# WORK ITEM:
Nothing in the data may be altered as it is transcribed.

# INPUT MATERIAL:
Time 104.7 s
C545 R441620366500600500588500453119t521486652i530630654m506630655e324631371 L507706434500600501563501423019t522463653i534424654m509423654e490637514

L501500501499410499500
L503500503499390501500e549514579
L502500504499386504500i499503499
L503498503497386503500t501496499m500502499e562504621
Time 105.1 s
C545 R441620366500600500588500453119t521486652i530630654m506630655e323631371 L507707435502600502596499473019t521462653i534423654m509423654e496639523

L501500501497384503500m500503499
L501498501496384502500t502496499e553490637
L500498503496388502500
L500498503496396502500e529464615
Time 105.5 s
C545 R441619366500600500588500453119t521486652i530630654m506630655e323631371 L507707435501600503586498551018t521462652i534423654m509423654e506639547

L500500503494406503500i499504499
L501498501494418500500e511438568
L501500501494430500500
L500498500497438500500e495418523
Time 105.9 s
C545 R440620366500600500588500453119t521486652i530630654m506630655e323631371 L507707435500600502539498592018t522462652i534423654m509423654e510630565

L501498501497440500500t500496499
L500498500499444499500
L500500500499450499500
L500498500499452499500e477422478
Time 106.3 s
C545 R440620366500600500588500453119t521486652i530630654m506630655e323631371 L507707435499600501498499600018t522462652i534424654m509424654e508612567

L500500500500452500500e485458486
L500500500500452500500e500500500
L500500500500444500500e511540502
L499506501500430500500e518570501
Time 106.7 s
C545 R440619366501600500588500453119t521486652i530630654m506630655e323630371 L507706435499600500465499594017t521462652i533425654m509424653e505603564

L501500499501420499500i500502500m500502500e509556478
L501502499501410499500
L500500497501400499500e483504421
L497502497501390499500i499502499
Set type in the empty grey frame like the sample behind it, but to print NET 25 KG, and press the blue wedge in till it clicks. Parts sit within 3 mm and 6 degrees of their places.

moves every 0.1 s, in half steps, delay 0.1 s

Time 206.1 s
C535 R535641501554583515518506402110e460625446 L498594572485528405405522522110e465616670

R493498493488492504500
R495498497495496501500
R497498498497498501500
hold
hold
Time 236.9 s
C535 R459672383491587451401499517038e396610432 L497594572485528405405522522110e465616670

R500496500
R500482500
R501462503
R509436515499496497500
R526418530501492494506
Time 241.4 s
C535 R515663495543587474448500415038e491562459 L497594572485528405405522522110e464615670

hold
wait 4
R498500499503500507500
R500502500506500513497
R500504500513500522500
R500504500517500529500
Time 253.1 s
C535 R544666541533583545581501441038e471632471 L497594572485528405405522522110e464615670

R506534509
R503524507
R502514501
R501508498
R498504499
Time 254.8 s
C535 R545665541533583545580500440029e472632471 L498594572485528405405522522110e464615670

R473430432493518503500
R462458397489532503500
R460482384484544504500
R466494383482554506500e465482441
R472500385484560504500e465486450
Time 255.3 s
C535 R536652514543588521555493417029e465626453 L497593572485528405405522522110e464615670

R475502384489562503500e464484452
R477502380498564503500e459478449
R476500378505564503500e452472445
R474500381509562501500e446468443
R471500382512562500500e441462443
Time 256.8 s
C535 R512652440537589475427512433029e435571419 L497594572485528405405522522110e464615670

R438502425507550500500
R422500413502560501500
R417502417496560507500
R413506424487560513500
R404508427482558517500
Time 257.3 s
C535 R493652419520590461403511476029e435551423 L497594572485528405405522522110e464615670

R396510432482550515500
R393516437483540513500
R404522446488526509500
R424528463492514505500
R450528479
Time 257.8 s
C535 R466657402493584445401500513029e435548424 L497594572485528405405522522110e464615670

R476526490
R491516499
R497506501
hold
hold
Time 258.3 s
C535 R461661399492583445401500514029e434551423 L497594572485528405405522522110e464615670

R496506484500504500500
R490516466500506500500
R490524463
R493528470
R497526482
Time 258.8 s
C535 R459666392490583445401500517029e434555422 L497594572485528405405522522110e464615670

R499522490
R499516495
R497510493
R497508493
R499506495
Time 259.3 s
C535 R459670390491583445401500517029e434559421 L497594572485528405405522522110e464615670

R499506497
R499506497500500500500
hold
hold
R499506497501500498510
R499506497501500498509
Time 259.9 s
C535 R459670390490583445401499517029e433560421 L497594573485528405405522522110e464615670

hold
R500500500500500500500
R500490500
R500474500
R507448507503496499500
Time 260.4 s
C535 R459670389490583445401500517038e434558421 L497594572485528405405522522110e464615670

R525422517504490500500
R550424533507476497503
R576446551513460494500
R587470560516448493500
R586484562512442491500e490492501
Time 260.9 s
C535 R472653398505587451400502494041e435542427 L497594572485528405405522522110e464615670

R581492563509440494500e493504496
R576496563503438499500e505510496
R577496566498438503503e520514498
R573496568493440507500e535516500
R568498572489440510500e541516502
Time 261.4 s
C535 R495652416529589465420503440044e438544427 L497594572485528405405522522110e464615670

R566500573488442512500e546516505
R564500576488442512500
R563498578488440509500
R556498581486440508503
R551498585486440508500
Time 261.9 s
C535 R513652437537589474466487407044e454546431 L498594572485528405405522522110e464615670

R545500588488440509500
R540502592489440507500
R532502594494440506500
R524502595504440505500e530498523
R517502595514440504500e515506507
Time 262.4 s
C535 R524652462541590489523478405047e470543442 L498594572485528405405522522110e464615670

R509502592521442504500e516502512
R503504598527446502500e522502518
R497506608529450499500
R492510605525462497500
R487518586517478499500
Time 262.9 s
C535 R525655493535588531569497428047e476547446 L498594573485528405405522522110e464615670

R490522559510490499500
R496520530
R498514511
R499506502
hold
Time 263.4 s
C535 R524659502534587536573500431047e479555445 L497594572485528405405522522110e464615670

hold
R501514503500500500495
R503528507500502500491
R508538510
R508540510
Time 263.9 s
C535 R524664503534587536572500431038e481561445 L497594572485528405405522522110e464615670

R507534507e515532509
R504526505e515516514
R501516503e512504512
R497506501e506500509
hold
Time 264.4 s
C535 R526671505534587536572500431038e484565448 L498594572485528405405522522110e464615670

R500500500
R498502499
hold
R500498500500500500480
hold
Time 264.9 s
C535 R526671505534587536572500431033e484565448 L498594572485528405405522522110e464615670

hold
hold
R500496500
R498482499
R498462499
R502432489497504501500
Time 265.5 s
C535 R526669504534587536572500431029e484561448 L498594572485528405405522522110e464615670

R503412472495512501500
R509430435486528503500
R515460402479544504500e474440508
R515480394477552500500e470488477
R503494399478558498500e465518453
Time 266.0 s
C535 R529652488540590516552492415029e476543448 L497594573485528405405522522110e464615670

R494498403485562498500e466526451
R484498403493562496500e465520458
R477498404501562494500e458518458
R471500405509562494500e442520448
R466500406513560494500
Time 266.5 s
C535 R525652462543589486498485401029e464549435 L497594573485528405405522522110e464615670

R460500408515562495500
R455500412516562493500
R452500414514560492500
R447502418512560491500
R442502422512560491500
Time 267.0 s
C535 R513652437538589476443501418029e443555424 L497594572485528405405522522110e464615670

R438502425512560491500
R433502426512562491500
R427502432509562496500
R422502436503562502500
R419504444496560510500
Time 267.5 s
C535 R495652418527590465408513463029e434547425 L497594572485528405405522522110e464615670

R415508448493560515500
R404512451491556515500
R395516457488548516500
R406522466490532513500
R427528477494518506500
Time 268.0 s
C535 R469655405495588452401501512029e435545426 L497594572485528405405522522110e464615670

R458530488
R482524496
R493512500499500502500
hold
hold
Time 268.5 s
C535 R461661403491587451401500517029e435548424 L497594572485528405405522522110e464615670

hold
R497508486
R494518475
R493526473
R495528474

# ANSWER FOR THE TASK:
Time 104.7 s
C545 R441620366500600500588500453119t521486652i530630654m506630655e324631371 L507706434500600501563501423019t522463653i534424654m509423654e490637514

L501500501499410499500
L503500503499390501500e549514579
L502500504499386504500i499503499
L503498503497386503500t501496499m500502499e562504621
Time 105.1 s
C545 R441620366500600500588500453119t521486652i530630654m506630655e323631371 L507707435502600502596499473019t521462653i534423654m509423654e496639523

L501500501497384503500m500503499
L501498501496384502500t502496499e553490637
L500498503496388502500
L500498503496396502500e529464615
Time 105.5 s
C545 R441619366500600500588500453119t521486652i530630654m506630655e323631371 L507707435501600503586498551018t521462652i534423654m509423654e506639547

L500500503494406503500i499504499
L501498501494418500500e511438568
L501500501494430500500
L500498500497438500500e495418523
Time 105.9 s
C545 R440620366500600500588500453119t521486652i530630654m506630655e323631371 L507707435500600502539498592018t522462652i534423654m509423654e510630565

L501498501497440500500t500496499
L500498500499444499500
L500500500499450499500
L500498500499452499500e477422478
Time 106.3 s
C545 R440620366500600500588500453119t521486652i530630654m506630655e323631371 L507707435499600501498499600018t522462652i534424654m509424654e508612567

L500500500500452500500e485458486
L500500500500452500500e500500500
L500500500500444500500e511540502
L499506501500430500500e518570501
Time 106.7 s
C545 R440619366501600500588500453119t521486652i530630654m506630655e323630371 L507706435499600500465499594017t521462652i533425654m509424653e505603564

L501500499501420499500i500502500m500502500e509556478
L501502499501410499500
L500500497501400499500e483504421
L497502497501390499500i499502499
Set type in the empty grey frame like the sample behind it, but to print NET 25 KG, and press the blue wedge in till it clicks. Parts sit within 3 mm and 6 degrees of their places.

moves every 0.1 s, in half steps, delay 0.1 s

Time 206.1 s
C535 R535641501554583515518506402110e460625446 L498594572485528405405522522110e465616670

R493498493488492504500
R495498497495496501500
R497498498497498501500
hold
hold
Time 236.9 s
C535 R459672383491587451401499517038e396610432 L497594572485528405405522522110e465616670

R500496500
R500482500
R501462503
R509436515499496497500
R526418530501492494506
Time 241.4 s
C535 R515663495543587474448500415038e491562459 L497594572485528405405522522110e464615670

hold
wait 4
R498500499503500507500
R500502500506500513497
R500504500513500522500
R500504500517500529500
Time 253.1 s
C535 R544666541533583545581501441038e471632471 L497594572485528405405522522110e464615670

R506534509
R503524507
R502514501
R501508498
R498504499
Time 254.8 s
C535 R545665541533583545580500440029e472632471 L498594572485528405405522522110e464615670

R473430432493518503500
R462458397489532503500
R460482384484544504500
R466494383482554506500e465482441
R472500385484560504500e465486450
Time 255.3 s
C535 R536652514543588521555493417029e465626453 L497593572485528405405522522110e464615670

R475502384489562503500e464484452
R477502380498564503500e459478449
R476500378505564503500e452472445
R474500381509562501500e446468443
R471500382512562500500e441462443
Time 256.8 s
C535 R512652440537589475427512433029e435571419 L497594572485528405405522522110e464615670

R438502425507550500500
R422500413502560501500
R417502417496560507500
R413506424487560513500
R404508427482558517500
Time 257.3 s
C535 R493652419520590461403511476029e435551423 L497594572485528405405522522110e464615670

R396510432482550515500
R393516437483540513500
R404522446488526509500
R424528463492514505500
R450528479
Time 257.8 s
C535 R466657402493584445401500513029e435548424 L497594572485528405405522522110e464615670

R476526490
R491516499
R497506501
hold
hold
Time 258.3 s
C535 R461661399492583445401500514029e434551423 L497594572485528405405522522110e464615670

R496506484500504500500
R490516466500506500500
R490524463
R493528470
R497526482
Time 258.8 s
C535 R459666392490583445401500517029e434555422 L497594572485528405405522522110e464615670

R499522490
R499516495
R497510493
R497508493
R499506495
Time 259.3 s
C535 R459670390491583445401500517029e434559421 L497594572485528405405522522110e464615670

R499506497
R499506497500500500500
hold
hold
R499506497501500498510
R499506497501500498509
Time 259.9 s
C535 R459670390490583445401499517029e433560421 L497594573485528405405522522110e464615670

hold
R500500500500500500500
R500490500
R500474500
R507448507503496499500
Time 260.4 s
C535 R459670389490583445401500517038e434558421 L497594572485528405405522522110e464615670

R525422517504490500500
R550424533507476497503
R576446551513460494500
R587470560516448493500
R586484562512442491500e490492501
Time 260.9 s
C535 R472653398505587451400502494041e435542427 L497594572485528405405522522110e464615670

R581492563509440494500e493504496
R576496563503438499500e505510496
R577496566498438503503e520514498
R573496568493440507500e535516500
R568498572489440510500e541516502
Time 261.4 s
C535 R495652416529589465420503440044e438544427 L497594572485528405405522522110e464615670

R566500573488442512500e546516505
R564500576488442512500
R563498578488440509500
R556498581486440508503
R551498585486440508500
Time 261.9 s
C535 R513652437537589474466487407044e454546431 L498594572485528405405522522110e464615670

R545500588488440509500
R540502592489440507500
R532502594494440506500
R524502595504440505500e530498523
R517502595514440504500e515506507
Time 262.4 s
C535 R524652462541590489523478405047e470543442 L498594572485528405405522522110e464615670

R509502592521442504500e516502512
R503504598527446502500e522502518
R497506608529450499500
R492510605525462497500
R487518586517478499500
Time 262.9 s
C535 R525655493535588531569497428047e476547446 L498594573485528405405522522110e464615670

R490522559510490499500
R496520530
R498514511
R499506502
hold
Time 263.4 s
C535 R524659502534587536573500431047e479555445 L497594572485528405405522522110e464615670

hold
R501514503500500500495
R503528507500502500491
R508538510
R508540510
Time 263.9 s
C535 R524664503534587536572500431038e481561445 L497594572485528405405522522110e464615670

R507534507e515532509
R504526505e515516514
R501516503e512504512
R497506501e506500509
hold
Time 264.4 s
C535 R526671505534587536572500431038e484565448 L498594572485528405405522522110e464615670

R500500500
R498502499
hold
R500498500500500500480
hold
Time 264.9 s
C535 R526671505534587536572500431033e484565448 L498594572485528405405522522110e464615670

hold
hold
R500496500
R498482499
R498462499
R502432489497504501500
Time 265.5 s
C535 R526669504534587536572500431029e484561448 L498594572485528405405522522110e464615670

R503412472495512501500
R509430435486528503500
R515460402479544504500e474440508
R515480394477552500500e470488477
R503494399478558498500e465518453
Time 266.0 s
C535 R529652488540590516552492415029e476543448 L497594573485528405405522522110e464615670

R494498403485562498500e466526451
R484498403493562496500e465520458
R477498404501562494500e458518458
R471500405509562494500e442520448
R466500406513560494500
Time 266.5 s
C535 R525652462543589486498485401029e464549435 L497594573485528405405522522110e464615670

R460500408515562495500
R455500412516562493500
R452500414514560492500
R447502418512560491500
R442502422512560491500
Time 267.0 s
C535 R513652437538589476443501418029e443555424 L497594572485528405405522522110e464615670

R438502425512560491500
R433502426512562491500
R427502432509562496500
R422502436503562502500
R419504444496560510500
Time 267.5 s
C535 R495652418527590465408513463029e434547425 L497594572485528405405522522110e464615670

R415508448493560515500
R404512451491556515500
R395516457488548516500
R406522466490532513500
R427528477494518506500
Time 268.0 s
C535 R469655405495588452401501512029e435545426 L497594572485528405405522522110e464615670

R458530488
R482524496
R493512500499500502500
hold
hold
Time 268.5 s
C535 R461661403491587451401500517029e435548424 L497594572485528405405522522110e464615670

hold
R497508486
R494518475
R493526473
R495528474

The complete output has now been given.